“Kami minta uang tersebut segera dibagikan lah. Uangnya sudah ada, Mengapa disimpan? Atau sudah habis, Masyarakat tidak bodoh sekarang,” tegas Sumber.
Sementara itu, awak media mencoba mengkonfirmasi ke pihak Pemerintah Desa Makmur, yakni Kepala Desa Makmur, Sabrin, Bendahara Desa, Tati, dan Sekretaris Desa, Lintin Markus, via telepon seluler pesan WhatsApp.
Namun, Kades Sabrin, dan Bendahara Desa Tati tidak merespon baik. Sedangkan Sekdes Lintin Markus menanggapi terkait polemik penggunaan dana desa tersebut.

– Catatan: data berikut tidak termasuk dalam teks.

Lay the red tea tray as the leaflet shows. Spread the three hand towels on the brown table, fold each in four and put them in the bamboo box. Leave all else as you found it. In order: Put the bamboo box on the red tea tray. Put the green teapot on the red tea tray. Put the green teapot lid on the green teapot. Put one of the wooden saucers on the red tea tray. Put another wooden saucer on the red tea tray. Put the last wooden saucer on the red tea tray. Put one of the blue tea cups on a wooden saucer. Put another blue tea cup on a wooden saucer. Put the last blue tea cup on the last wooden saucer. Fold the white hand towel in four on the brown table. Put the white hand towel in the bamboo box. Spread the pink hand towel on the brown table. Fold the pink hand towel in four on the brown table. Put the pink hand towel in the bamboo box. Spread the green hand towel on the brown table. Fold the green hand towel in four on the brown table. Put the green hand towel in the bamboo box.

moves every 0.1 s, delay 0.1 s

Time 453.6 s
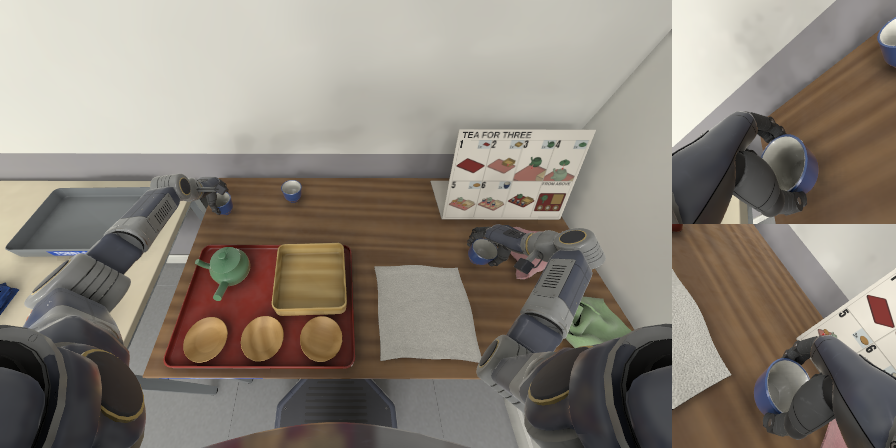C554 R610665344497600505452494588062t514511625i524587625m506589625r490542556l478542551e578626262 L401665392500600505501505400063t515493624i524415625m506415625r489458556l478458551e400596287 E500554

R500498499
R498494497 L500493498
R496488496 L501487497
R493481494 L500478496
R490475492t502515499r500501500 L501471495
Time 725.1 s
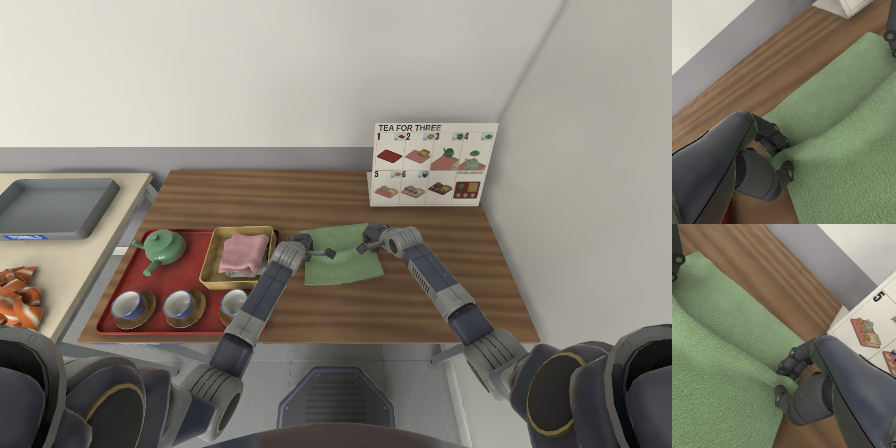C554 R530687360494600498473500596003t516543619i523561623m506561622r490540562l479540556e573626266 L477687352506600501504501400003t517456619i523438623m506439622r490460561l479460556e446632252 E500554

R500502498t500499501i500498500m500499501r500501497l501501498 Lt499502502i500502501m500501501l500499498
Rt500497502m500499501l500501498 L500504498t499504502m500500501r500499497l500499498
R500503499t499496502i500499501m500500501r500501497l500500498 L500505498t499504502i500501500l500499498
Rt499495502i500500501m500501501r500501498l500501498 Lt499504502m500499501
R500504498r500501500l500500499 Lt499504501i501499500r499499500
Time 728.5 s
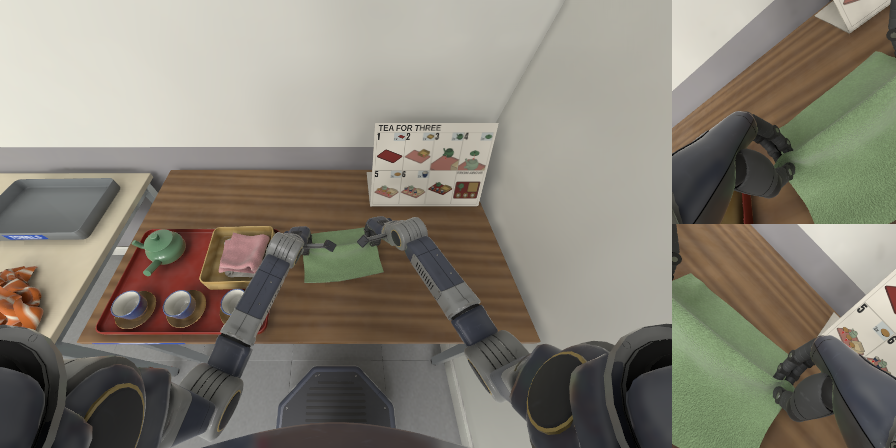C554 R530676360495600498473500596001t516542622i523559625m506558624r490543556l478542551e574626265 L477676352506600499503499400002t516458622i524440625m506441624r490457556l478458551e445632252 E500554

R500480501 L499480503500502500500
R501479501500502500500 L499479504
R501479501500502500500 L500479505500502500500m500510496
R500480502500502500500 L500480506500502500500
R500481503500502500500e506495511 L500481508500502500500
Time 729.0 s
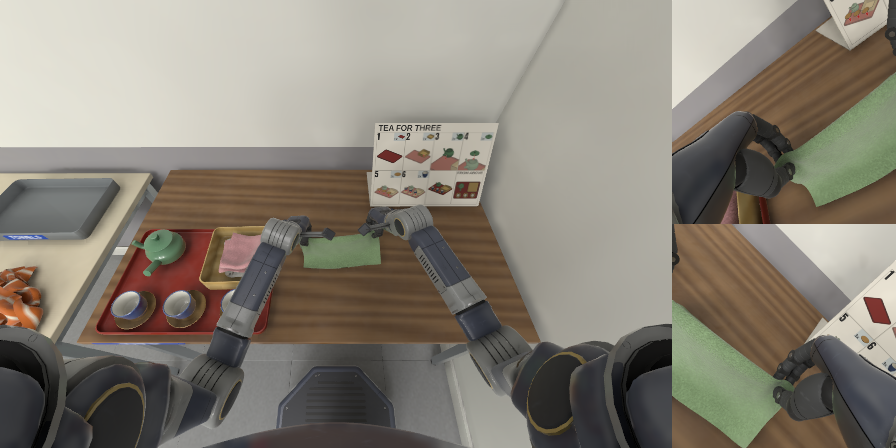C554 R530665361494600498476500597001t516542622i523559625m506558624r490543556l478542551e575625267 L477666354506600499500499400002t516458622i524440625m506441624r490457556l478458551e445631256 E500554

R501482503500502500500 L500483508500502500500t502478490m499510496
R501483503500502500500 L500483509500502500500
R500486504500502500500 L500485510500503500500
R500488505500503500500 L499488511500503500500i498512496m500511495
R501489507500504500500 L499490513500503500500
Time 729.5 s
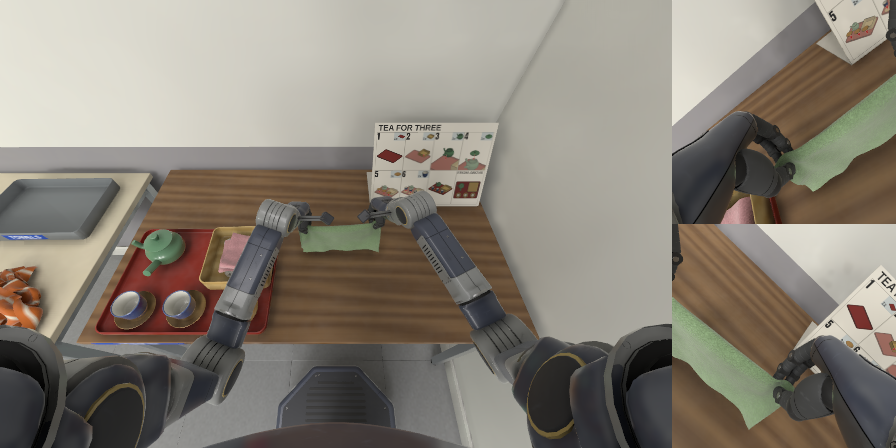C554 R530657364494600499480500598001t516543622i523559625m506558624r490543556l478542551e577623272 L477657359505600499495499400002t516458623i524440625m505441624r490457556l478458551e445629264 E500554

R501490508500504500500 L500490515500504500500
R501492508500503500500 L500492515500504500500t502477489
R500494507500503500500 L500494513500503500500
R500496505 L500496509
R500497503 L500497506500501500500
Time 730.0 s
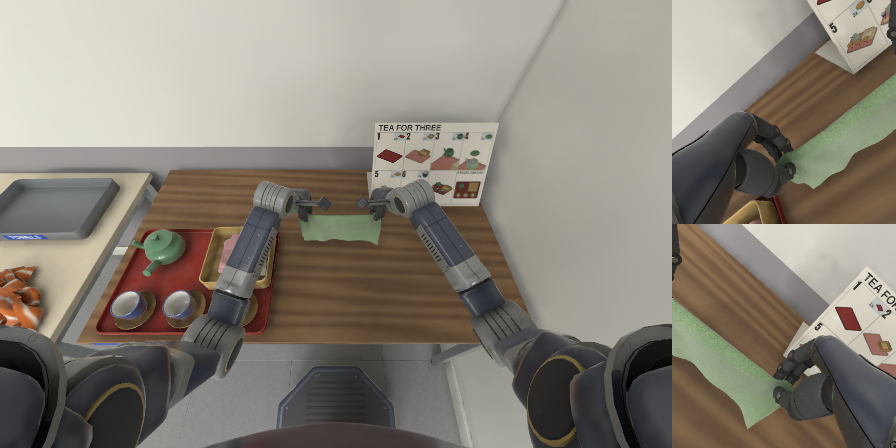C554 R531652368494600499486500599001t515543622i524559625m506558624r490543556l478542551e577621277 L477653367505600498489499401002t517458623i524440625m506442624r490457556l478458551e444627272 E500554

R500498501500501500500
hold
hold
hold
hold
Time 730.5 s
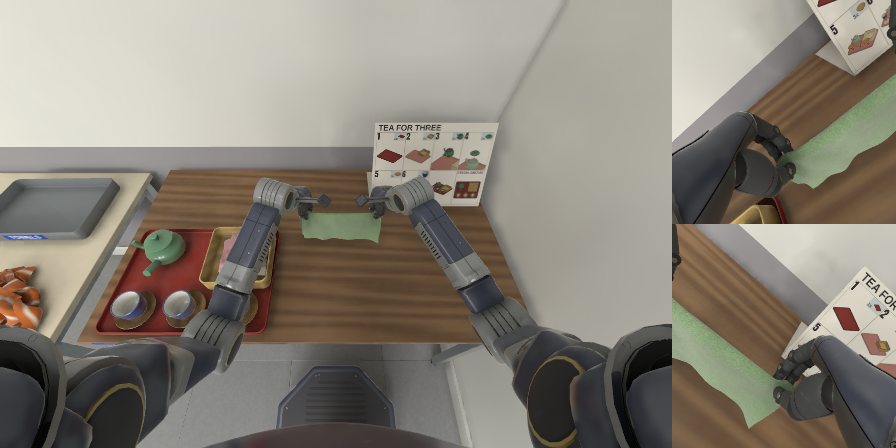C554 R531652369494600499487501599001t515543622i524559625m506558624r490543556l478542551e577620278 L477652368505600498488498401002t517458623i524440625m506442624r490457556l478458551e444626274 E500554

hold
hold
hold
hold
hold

Lintin Markus membenarkan bahwa dari sebanyak 225 penerima BLT Desa Makmur, tetapi 103 diantaranya belum menerimanya.
“Memang betul demikan belum terealisasi sampai sekarang, dan lebih jelasnya hubungi kembali Pak Desa Sabrin,” ungkap Lintin saat di telepon via WhatsApp media ini.
Sekdes Makmur itu disinggung terkait isu- isu miring penggunaan dana desa itu telah dialihkan ke pekerjaan fisik yang mangkrak dari anggaran 2019 sesuai dengan surat pernyataan Kades Makmur yang beredar itu.
Namun Sekdes enggan menjelaskan secara detail terkait hal tersebut.
“Kalau wartawan sudah dapat informasi dengan fotonya seperti itu berarti sudah jelas, apanya lagi mau dijelaskan kalau sudah sesuai faktanya di lapangan,” singkatnya sambil menutup pembicaraan.